I cittadini sono stufi: come al solito nessuno si preoccupa di avvisare per tempo l’utenza, si fa dire al parroco senza preoccuparsi minimamente per chi non va (o non può andare) in chiesa; addirittura mi è stato riferito che il sindaco ne avrebbe fatto una questione di chat o qualcosa di simile.

E’ vergognoso che nel terzo millennio un’intera comunità debba restare proprio il sabato e la domenica senza acqua.

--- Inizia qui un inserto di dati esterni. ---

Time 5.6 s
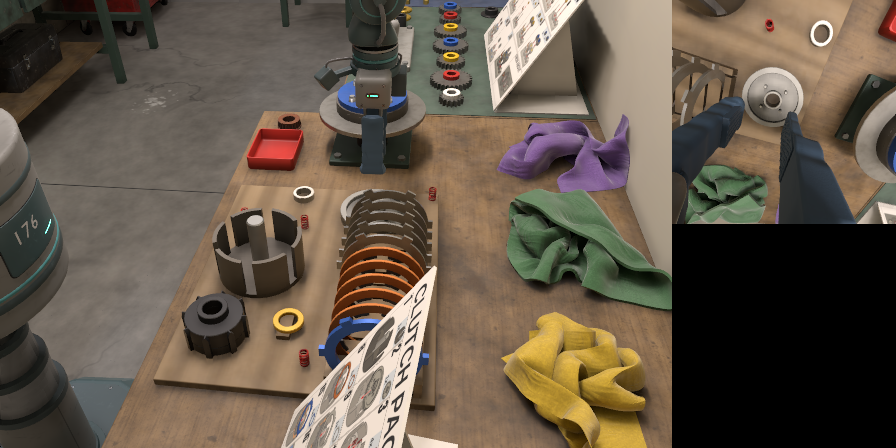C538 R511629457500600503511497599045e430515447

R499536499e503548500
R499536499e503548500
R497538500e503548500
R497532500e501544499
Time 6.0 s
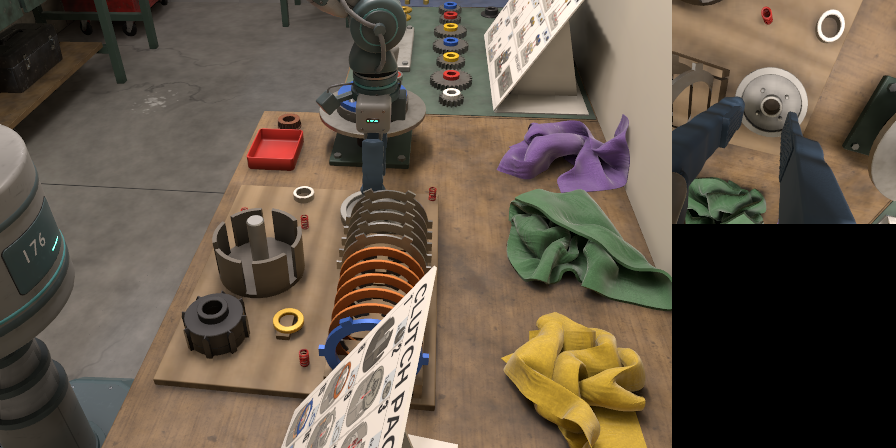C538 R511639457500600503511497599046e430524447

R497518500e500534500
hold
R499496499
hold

Sconcerta ancor più sapere che, come apprendo dal web, ancora una volta l’interruzione dell’erogazione nel centro pianese si è resa necessaria per consentire la riparazione della condotta che aveva ceduto a valle, tanto da provocare l’allagamento dell’area denominata Ischitella, mentre tanta gente è costretta a subire inenarrabili disagi causati dalla penuria del prezioso liquido.

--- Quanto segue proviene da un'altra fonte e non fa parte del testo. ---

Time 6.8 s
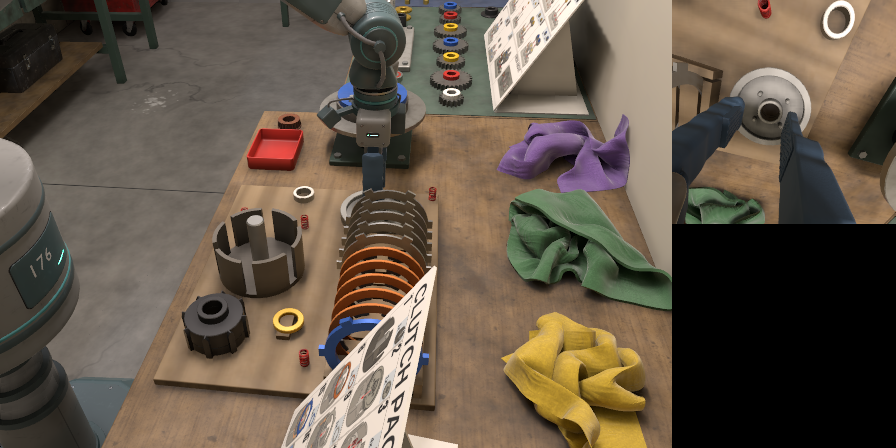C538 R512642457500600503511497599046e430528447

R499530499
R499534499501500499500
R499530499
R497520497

Un problema che, secondo addetti ai lavori, si verifica soprattutto d’estate perché qualcuno manometterebbe le ‘saracinesche di derivazione’, ubicata a valle di Caiazzo, nei presso della ferrovia, per favorire un maggior flusso idrico verso le zone balneari, ovviamente a discapito dei centri ubicati ‘a monte’.
Danno e beffa in particolare per Piana, dove, in mancanza di una ‘saracinesca’ a valle del paese, per effettuare qualunque intervento sulla condotta adduttrice principale, occorre privare dell’acqua l’intero comprensorio.
Ciononostante, per decenni mai nessuno si sarebbe battuto per ovviare al grave problema, secondo i soliti bene informati, semplicemente perché una ‘saracinesca’ adeguata al diametro della condotta adduttrice principale, la sua installazione e la relativa manutenzione, sarebbero venute a costare troppo!

Spero che i vatrri preposti si attivino senza alcuna esitazione perché ciò non accada più, altrimenti saremmo costretti ad avviare una petizione popolare per chiedere le dimissioni non solo della civica amministrazione, ma anche di quelle, rivelatesi non meno incapaci, del consorzio, che peraltro mi risulta già decaduto da anni, e della stessa provincia che dovrebbe sovrintendere il tutto”.

(Giovanni D’Andrea responsabile territoriale di Rinnovamento Missino)
PS : sono almeno dieci anni che queste situazioni non si risolvono!